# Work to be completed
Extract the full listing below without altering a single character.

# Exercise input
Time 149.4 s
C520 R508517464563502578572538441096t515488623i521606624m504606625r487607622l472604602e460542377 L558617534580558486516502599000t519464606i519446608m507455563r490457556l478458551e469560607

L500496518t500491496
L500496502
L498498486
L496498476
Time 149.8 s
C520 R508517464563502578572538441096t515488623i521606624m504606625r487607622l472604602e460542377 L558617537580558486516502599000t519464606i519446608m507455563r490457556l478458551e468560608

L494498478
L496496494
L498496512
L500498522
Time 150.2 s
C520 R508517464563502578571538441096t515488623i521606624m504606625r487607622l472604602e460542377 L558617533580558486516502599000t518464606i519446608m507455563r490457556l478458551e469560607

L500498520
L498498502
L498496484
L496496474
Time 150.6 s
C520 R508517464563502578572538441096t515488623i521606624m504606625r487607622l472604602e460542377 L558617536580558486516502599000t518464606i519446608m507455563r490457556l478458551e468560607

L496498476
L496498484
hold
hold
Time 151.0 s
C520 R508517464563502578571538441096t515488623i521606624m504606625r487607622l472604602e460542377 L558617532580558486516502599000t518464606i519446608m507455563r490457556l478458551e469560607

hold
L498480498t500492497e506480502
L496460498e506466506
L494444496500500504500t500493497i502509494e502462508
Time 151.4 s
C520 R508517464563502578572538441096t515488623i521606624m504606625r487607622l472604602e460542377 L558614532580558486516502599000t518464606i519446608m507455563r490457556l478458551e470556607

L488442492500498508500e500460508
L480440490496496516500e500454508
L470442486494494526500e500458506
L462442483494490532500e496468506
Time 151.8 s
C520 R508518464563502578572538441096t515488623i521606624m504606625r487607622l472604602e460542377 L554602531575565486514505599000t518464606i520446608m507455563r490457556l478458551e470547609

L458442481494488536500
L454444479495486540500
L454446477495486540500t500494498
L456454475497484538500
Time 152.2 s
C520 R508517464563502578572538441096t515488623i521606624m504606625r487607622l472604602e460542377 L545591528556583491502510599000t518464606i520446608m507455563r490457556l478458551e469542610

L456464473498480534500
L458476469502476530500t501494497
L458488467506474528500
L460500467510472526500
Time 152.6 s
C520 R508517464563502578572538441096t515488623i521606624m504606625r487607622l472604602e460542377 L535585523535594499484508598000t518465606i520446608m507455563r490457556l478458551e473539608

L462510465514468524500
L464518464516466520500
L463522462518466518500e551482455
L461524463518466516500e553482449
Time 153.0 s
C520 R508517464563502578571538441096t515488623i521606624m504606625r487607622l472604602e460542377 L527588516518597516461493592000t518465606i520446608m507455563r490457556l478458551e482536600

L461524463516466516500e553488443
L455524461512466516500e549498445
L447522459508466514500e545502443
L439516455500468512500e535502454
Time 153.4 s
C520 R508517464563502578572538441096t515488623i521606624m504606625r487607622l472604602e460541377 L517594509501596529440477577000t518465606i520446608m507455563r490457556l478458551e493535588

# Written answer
Time 149.4 s
C520 R508517464563502578572538441096t515488623i521606624m504606625r487607622l472604602e460542377 L558617534580558486516502599000t519464606i519446608m507455563r490457556l478458551e469560607

L500496518t500491496
L500496502
L498498486
L496498476
Time 149.8 s
C520 R508517464563502578572538441096t515488623i521606624m504606625r487607622l472604602e460542377 L558617537580558486516502599000t519464606i519446608m507455563r490457556l478458551e468560608

L494498478
L496496494
L498496512
L500498522
Time 150.2 s
C520 R508517464563502578571538441096t515488623i521606624m504606625r487607622l472604602e460542377 L558617533580558486516502599000t518464606i519446608m507455563r490457556l478458551e469560607

L500498520
L498498502
L498496484
L496496474
Time 150.6 s
C520 R508517464563502578572538441096t515488623i521606624m504606625r487607622l472604602e460542377 L558617536580558486516502599000t518464606i519446608m507455563r490457556l478458551e468560607

L496498476
L496498484
hold
hold
Time 151.0 s
C520 R508517464563502578571538441096t515488623i521606624m504606625r487607622l472604602e460542377 L558617532580558486516502599000t518464606i519446608m507455563r490457556l478458551e469560607

hold
L498480498t500492497e506480502
L496460498e506466506
L494444496500500504500t500493497i502509494e502462508
Time 151.4 s
C520 R508517464563502578572538441096t515488623i521606624m504606625r487607622l472604602e460542377 L558614532580558486516502599000t518464606i519446608m507455563r490457556l478458551e470556607

L488442492500498508500e500460508
L480440490496496516500e500454508
L470442486494494526500e500458506
L462442483494490532500e496468506
Time 151.8 s
C520 R508518464563502578572538441096t515488623i521606624m504606625r487607622l472604602e460542377 L554602531575565486514505599000t518464606i520446608m507455563r490457556l478458551e470547609

L458442481494488536500
L454444479495486540500
L454446477495486540500t500494498
L456454475497484538500
Time 152.2 s
C520 R508517464563502578572538441096t515488623i521606624m504606625r487607622l472604602e460542377 L545591528556583491502510599000t518464606i520446608m507455563r490457556l478458551e469542610

L456464473498480534500
L458476469502476530500t501494497
L458488467506474528500
L460500467510472526500
Time 152.6 s
C520 R508517464563502578572538441096t515488623i521606624m504606625r487607622l472604602e460542377 L535585523535594499484508598000t518465606i520446608m507455563r490457556l478458551e473539608

L462510465514468524500
L464518464516466520500
L463522462518466518500e551482455
L461524463518466516500e553482449
Time 153.0 s
C520 R508517464563502578571538441096t515488623i521606624m504606625r487607622l472604602e460542377 L527588516518597516461493592000t518465606i520446608m507455563r490457556l478458551e482536600

L461524463516466516500e553488443
L455524461512466516500e549498445
L447522459508466514500e545502443
L439516455500468512500e535502454
Time 153.4 s
C520 R508517464563502578572538441096t515488623i521606624m504606625r487607622l472604602e460541377 L517594509501596529440477577000t518465606i520446608m507455563r490457556l478458551e493535588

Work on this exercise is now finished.